FAR amendments irk industry

Amendments require agencies to apply Section 508 standards to contracts signed on after June 25

Two government acquisition councils have agreed on amendments that will incorporate new accessibility standards into the Federal Acquisition Regulation. But the amendments fall short of pleasing the information technology industry.

The amendments are intended to tell federal agency procurement officers how to apply Section 508 accessibility standards to federal procurements. Section 508 requires federal agencies to buy electronic and information technology that can accommodate people with a wide range of disabilities.

In a key decision upsetting to industry officials, the amendments require agencies to apply 508 standards to contracts awarded on after June 25. Industry representatives had hoped the amendments would apply only to solicitations issued on or after June 25.

The difference means that even if contracts are solicited and negotiated before the standards take effect, they will have to comply if they are signed after the effective date.
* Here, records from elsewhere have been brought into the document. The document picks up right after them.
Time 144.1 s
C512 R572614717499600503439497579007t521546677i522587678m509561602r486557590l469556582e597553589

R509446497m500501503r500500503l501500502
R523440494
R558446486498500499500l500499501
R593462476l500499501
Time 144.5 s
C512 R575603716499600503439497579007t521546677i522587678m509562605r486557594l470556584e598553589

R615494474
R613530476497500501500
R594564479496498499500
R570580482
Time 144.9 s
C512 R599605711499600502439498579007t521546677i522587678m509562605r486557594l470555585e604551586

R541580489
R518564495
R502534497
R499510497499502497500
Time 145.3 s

The Information Technology Association of America expressed dismay at the prospect. "We had strongly recommended that the rule apply to solicitations [not contracts] issued on or after the effective date. We believe that Congress' intent was to give the government and private sector six full months to comply with 508. This action may require solicitations already issued to be modified if the award date is after June 25," the association said in a statement.

Another kink in the amendments requires that exceptions to Section 508 be determined prior to contract awards. That provision might make it harder for agencies to fend off challenges to contract awards, Michael Mason, a government contract and technology attorney at the Washington, D.C., office of Hogan & Hartson.

Agencies can apply a number of exceptions to Section 508's call to buy accessible technology. One is that the purchase would cause "an undue burden" for the agency.

However, the requirement for prior determination could lead to a scenario like this:

After an agency signs a contract with a company to buy technology goods or services, a second company challenges the award, contending that its products or services better meet Section 508 accessibility requirements even though they cost more.

Under the FAR amendments, the agency seems to be precluded from rejecting the second company on the grounds that high cost constitutes an undue burden, because the undue burden determination would be made before the contract was awarded. Yet there would have been no reason to make an undue burden determination before the award.

The FAR amendments do, however, appear to clear up questions about how accessibility requirements apply to indefinite-delivery, indefinite-quantity contracts.

IDIQs are open-ended contracts that permit agencies to make periodic purchases of goods and services. While the contracts themselves would not have to be rewritten to meet the new requirements, goods and services for which delivery orders and task orders have been signed on or after June 25 would have to meet Section 508 standards, the FAR amendments say.

The ITAA, which represents more than 500 technology companies, applauded at least a part of the FAR amendments: "We are pleased that the micro-purchase exemption was retained," the association said.

That exception enables agencies to avoid complying with Section 508 when they make one-time purchases of $2,500 or less using agency purchase cards. However, the FAR amendments remind that, "Regardless of purchase price, there is still an agency requirement to give reasonable accommodation for the disabled under Section 504 of the Rehabilitation Act of 1973."